O comércio chinês é inexplicavelmente sedutor, a começar pelos personagens, como o Batman, que sinalizam o caminho das ofertas. Por mais que você mentalize o mantra “não vou comprar nada falsificado porque é imoral”, outras figuras icônicas são as chinesinhas simpáticas que te abordam em espanhol oferecendo bolsas. Elas realmente te convencem que vale a pena “dar só uma olhada”.
As pescadoras de clientes surgem do nada nos bulevares de Xangai e te abordam com um folhetinho que você mal consegue ler, tamanha a pressa delas em te arrastar por vielas estreitas, sombrias e com cheiro de óleo de gergelim (chinês adora uma friturinha e esse cheiro fica suspenso no ar por toda parte).
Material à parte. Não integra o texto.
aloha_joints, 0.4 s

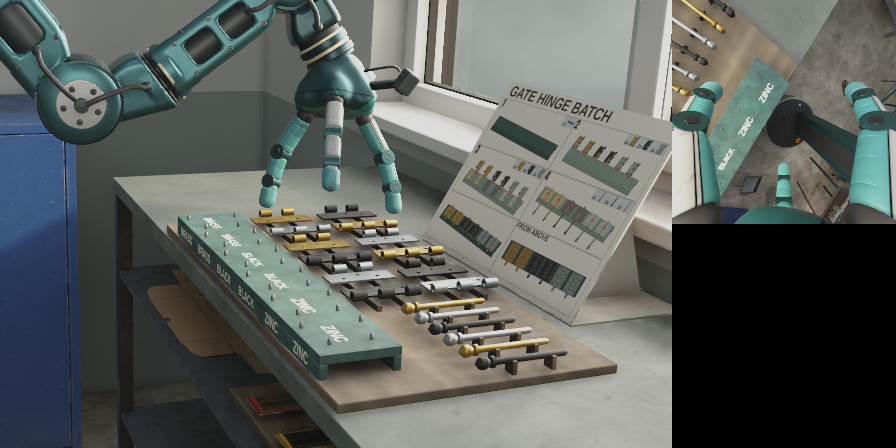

E você, refém da curiosidade, segue a criatura sem pensar no risco de virar vítima de uma quadrilha internacional de tráfego de órgãos (ué, vai saber, é uma possibilidade em qualquer lugar do mundo).
Diante de tanta coisa “lado B”, você torce o nariz e diz não. E o não é uma palavra mágica na China. Em milésimos de segundo, o que custava 700 “dinheirinhos” vira 30. O não permanece. Aí é que a lojista saca que você tem bom gosto e tenta te seduzir com a oferta de uma réplica nível “A” – o que no dialeto da muamba significa cópia perfeita ou carga original desviada.
Em um piscar de olhos, ela abre, LITERALMENTE, a porta de uma passagem secreta, girando uma estante falsa decorada com bolsas fajutas. Medo de entrar naquela sala escondida da Interpol? Claro que dá! Só que a safada da curiosidade faz você voar para dentro do submundo, instigando um desejo de consumo que você nunca imaginou que teria.
Trancada na salinha moqueada, um paraíso de Fendi, Chanel, Louis Vuitton, Coach e por aí vai abriu-se diante os meus olhos. Foi quando passei por ela e uma luz de lâmpada dicroica desceu do teto e nos iluminou. Era ela. A Miu Miu dos meus sonhos – e que eu jamais teria uma original porque uma unidade dessa bolsa custa ao redor de R$ 17 mil, algo que consegue ser ainda mais imoral do que a sua versão falsificada.
Voltando à magia da bolsa naquele beco chinês, ao ouvir o dobrar dos sinos, estiquei lentamente o braço até tocá-la. Saio do frenesi quando ouço da chinesinha:
– Two, two, zero, zero.
– Noooooooooooo!
– One, seven, zero, zero.
E assim começa uma negociação de dígitos socados no botão da calculadora da mulher. Pechinchar é uma arte na China. Cheguei a um valor correspondente a R$ 200. Fui inocente, poderia ter levado por R$ 100 e já era muito. Mas tudo bem, faz parte pagar “taxa trouxa” quando se é turista.
Como qualquer paixão ordinária, naturalmente oriunda de uma carência impulsiva, essa aqui entre mim e a falsa bolsa da Miu Miu não passou de duas semanas. Estava eu, no metrô de São Paulo, já de volta à minha rotina, quando escuto o tilintar do metal batendo sobre o chão do vagão. Olho de canto de olho, sem querer acreditar.
Um velhinho, com toda a cordialidade aprendida ao longo da vida, agacha, pega a plaquinha de metal e me entrega em mãos. Agradeço o senhor retribuindo o gentil gesto, mas desdenho o objeto como um caco de vaso quebrado. Jogo o “Miu Miu” metálico dentro da bolsa falsa e me despeço dessa história de paixão e passagens secretas.